Considering the fact that the continued usage of conventional energy sources can result in an irreparable damage to the environment, the world is moving towards an energy transition. Energy transition refers to the shift from conventional polluting energy sources to clean and more sustainable alternatives. The aim is to combat the climate change by reducing GHG and confine or possibly reduce the environmental damage. An irreplaceable tool for this transition is more reliance on renewable energy. Renewable energy sources have the potential to transform the energy system by making it more sustainable. Some of the prime renewable energy sources are wind, solar, hydro, tidal, geothermal and biomass. The energy generated from such sources are tapped from natural processes that have lesser or no impact on the environment. Generating energy from renewable sources does not emit GHG and pollute the atmosphere like fossil fuels. The numerous benefits of renewable energy include improved health due to less air pollution, clean and sustainable energy system, energy security, etc. These advantages have led to a prominence of renewable energy in the past decades. With each passing year the share of renewable energy in the energy mix is increasing, leading a pathway to a more sustainable power system.

Amongst the renewable energy sources, wind energy has the promise of providing an efficient mode of clean energy. Wind energy works on the principle of converting kinetic energy available in the wind to usable electrical energy. At the power production stage, modern wind turbines do not produce any GHG, making them an ideal and reliable alternative for the energy transition. Its abundant and inexhaustible nature makes it a suitable form of energy generation across the world. As a result, with time and improved technologies, wind energy has become more accessible and is now used in international grids as well as small ill-connected island networks. Despite all its benefits, the seamless inclusion of wind energy into the power system does not come without challenges.

Wind is constantly varying, making wind energy intermittent in nature. The production of energy from wind is not constant and fluctuations are seen depending on the geographical location, air pressure, etc. The intermittent nature of wind energy poses challenges for the Transmission System Operator (TSO), as the exact energy production is unpredictable. The advances in technology such as energy storage systems have come to aid, providing reliability to wind energy systems (WES). The accurate forecasting of wind is crucial for the reliability of wind energy. Wind forecasting methods are continuously evolving. Big data analysis and artificial intelligence (AI) based models are now able to predict the short term wind forecast with a high accuracy.
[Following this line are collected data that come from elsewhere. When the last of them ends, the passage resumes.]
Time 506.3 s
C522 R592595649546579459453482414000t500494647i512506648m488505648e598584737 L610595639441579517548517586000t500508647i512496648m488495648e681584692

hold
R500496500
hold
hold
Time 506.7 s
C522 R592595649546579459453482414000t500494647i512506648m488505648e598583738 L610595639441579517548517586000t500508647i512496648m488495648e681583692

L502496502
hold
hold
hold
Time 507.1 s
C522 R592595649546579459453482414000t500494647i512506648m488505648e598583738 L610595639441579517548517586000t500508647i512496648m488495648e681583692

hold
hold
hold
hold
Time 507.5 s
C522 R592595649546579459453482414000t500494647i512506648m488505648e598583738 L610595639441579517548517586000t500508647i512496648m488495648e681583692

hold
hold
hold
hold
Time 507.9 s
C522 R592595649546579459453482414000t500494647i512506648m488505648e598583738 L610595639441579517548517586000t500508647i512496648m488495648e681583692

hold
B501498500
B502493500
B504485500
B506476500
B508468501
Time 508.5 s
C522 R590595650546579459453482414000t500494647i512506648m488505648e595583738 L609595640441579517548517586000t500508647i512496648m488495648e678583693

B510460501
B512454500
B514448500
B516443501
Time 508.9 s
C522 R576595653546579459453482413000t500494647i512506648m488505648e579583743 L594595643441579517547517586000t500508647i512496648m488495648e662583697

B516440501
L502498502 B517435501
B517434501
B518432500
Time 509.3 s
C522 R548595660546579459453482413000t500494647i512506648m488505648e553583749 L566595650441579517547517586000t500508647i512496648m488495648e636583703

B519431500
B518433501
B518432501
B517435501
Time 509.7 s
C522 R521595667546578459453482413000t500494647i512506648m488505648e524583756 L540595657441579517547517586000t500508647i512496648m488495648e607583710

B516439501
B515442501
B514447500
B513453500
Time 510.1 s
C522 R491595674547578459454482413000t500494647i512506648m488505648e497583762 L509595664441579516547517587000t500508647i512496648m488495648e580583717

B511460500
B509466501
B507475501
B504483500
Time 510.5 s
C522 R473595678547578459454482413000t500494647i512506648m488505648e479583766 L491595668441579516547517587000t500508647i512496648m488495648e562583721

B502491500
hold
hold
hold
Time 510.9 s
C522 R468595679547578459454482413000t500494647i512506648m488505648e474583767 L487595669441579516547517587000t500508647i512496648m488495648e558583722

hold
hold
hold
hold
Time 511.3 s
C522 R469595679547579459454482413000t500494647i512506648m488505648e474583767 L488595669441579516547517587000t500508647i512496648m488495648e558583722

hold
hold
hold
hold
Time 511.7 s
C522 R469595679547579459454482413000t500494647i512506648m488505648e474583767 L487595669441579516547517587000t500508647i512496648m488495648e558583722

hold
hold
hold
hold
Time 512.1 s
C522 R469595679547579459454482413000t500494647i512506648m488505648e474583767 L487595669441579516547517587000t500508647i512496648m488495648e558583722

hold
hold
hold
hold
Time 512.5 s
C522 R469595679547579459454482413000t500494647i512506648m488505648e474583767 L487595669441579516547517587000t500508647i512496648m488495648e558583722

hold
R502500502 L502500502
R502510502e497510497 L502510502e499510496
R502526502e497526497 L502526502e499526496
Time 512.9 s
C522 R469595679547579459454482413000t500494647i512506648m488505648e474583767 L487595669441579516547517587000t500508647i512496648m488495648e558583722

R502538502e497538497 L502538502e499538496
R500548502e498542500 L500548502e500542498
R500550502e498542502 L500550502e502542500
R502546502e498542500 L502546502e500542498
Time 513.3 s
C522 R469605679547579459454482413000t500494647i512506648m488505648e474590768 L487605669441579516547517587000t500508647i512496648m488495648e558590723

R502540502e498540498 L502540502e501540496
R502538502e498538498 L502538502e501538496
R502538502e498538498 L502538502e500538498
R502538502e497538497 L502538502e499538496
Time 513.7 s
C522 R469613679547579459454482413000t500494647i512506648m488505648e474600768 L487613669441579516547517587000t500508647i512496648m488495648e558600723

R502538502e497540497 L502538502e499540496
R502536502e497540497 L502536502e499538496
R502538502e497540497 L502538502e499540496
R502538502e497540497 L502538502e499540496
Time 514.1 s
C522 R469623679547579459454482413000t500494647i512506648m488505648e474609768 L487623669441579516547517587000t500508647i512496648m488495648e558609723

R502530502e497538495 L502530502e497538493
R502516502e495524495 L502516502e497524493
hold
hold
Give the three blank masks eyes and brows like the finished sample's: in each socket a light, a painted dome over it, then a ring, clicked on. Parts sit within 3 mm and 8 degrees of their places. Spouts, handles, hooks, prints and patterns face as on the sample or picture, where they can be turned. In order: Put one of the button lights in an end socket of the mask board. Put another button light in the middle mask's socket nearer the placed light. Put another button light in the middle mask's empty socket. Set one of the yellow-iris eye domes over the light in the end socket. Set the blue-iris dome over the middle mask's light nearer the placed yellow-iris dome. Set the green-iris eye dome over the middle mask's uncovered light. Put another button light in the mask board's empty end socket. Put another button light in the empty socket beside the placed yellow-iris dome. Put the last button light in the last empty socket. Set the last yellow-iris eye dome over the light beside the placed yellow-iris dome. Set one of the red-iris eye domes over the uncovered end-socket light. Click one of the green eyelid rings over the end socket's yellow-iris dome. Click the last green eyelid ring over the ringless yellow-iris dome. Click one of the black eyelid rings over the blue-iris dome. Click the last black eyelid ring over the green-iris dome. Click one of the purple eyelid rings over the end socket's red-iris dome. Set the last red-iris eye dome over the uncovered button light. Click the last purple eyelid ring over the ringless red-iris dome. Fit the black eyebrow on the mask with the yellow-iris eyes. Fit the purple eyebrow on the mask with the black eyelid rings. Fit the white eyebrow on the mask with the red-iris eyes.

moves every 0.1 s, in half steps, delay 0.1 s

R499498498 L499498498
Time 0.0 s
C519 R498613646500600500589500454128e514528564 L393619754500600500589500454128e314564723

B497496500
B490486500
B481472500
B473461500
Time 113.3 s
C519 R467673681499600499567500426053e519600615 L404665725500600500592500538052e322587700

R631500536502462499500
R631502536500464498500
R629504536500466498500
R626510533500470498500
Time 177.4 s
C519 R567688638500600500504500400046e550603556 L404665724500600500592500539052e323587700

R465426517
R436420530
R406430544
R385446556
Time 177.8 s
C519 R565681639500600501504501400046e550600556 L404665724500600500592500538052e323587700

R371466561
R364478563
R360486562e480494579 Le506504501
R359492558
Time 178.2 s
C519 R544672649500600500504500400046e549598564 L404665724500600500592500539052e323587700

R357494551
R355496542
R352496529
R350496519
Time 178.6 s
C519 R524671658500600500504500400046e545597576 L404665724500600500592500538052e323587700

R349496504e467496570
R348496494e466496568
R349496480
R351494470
These developments in the area of wind energy have equipped wind power producers (WPPs) to actively participate in ancillary services such as primary reserve. Active primary reserve services such as frequency containment reserve (FCR) and fast frequency reserve (FFR) can greatly benefit from the participation of wind farms. In fact, in the power systems with high penetration of wind energy, such provision of primary reserve is a necessity. However, there has been limited research in the area of the effect of primary reserve provision by wind turbines on the health, surroundings and WPP's revenue. This dissertation addresses these issues.

The primary reserve service, FCR requires a fast adjustment in the power output based on the changes in the grid frequency. This is a challenging task as the required response time is within seconds. Therefore, for the research work presented in this dissertation the first task is to develop a fast acting control system. To validate the effectiveness of the control, it is then validated using the pre-qualification established by the Belgian TSO Elia.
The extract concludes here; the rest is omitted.